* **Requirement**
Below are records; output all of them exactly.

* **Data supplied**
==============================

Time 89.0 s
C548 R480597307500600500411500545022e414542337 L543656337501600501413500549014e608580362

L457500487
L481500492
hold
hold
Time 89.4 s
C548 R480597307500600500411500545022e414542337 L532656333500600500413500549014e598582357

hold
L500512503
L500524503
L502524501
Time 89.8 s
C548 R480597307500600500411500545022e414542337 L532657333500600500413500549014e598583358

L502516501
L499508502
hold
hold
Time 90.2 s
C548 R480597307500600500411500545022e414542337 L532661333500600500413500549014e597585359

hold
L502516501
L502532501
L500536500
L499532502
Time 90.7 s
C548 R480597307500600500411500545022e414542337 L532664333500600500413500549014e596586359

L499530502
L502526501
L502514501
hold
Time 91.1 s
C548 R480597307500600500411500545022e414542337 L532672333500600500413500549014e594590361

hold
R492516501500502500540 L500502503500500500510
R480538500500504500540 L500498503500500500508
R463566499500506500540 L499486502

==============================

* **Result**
Time 89.0 s
C548 R480597307500600500411500545022e414542337 L543656337501600501413500549014e608580362

L457500487
L481500492
hold
hold
Time 89.4 s
C548 R480597307500600500411500545022e414542337 L532656333500600500413500549014e598582357

hold
L500512503
L500524503
L502524501
Time 89.8 s
C548 R480597307500600500411500545022e414542337 L532657333500600500413500549014e598583358

L502516501
L499508502
hold
hold
Time 90.2 s
C548 R480597307500600500411500545022e414542337 L532661333500600500413500549014e597585359

hold
L502516501
L502532501
L500536500
L499532502
Time 90.7 s
C548 R480597307500600500411500545022e414542337 L532664333500600500413500549014e596586359

L499530502
L502526501
L502514501
hold
Time 91.1 s
C548 R480597307500600500411500545022e414542337 L532672333500600500413500549014e594590361

hold
R492516501500502500540 L500502503500500500510
R480538500500504500540 L500498503500500500508
R463566499500506500540 L499486502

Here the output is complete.